The curators of the Pitt Rivers Museum, Parks Road, report a break-in during the small hours of Wednesday morning. Inspector Slack of Oxford City Police told the Mail that the miscreants made off with a number of valuable and historically important items from the late General’s fascinating collection, including one of the Museum’s famous shrunken heads.
Entry appears to have been via the main University Museum of Natural History entrance, although nothing from that Museum’s displays was stolen. The night-watchman, Mr Charles Grandage, was assaulted during the break-in and is currently recovering at home at the expense of the Museum curators.

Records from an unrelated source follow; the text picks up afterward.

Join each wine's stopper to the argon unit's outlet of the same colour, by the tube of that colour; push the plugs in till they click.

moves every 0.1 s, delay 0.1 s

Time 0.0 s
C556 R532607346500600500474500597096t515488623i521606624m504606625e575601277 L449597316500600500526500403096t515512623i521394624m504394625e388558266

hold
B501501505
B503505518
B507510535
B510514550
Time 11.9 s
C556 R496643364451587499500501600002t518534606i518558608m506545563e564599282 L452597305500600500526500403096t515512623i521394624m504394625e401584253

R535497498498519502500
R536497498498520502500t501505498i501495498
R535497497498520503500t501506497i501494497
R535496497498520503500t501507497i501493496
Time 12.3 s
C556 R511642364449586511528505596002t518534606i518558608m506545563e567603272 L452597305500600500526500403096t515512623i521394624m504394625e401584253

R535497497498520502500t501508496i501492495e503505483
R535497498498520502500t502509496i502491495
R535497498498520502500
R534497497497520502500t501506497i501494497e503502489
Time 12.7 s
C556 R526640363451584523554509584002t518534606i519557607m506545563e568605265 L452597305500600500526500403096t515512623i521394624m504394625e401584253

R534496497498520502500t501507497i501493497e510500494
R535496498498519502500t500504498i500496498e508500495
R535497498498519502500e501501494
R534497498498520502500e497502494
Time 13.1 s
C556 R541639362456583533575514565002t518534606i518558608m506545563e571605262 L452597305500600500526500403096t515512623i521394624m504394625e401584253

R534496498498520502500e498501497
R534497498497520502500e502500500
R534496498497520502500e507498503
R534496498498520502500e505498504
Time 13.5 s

The Pitt Rivers Museum was founded in 1884 when Lt.-General Pitt Rivers, an influential figure in the development of archaeology and evolutionary anthropology, gave his collection to the University. His two conditions were that a museum was built to house it and that someone should be appointed to lecture in anthropology. The objects in the Museum, numbering almost 40,000, are displayed 'typologically' – that is, grouped by form or purpose rather than by geographical or cultural origin. This unusual layout developed from the General's theories concerning the evolution of ideas, from the simple to the complex as the races of humanity display less or more cultural advancement.
The Museum remains one of Oxford’s lesser-known cultural jewels, and it is to be hoped that the Police are swift and accurate in their apprehension of the ruffians responsible.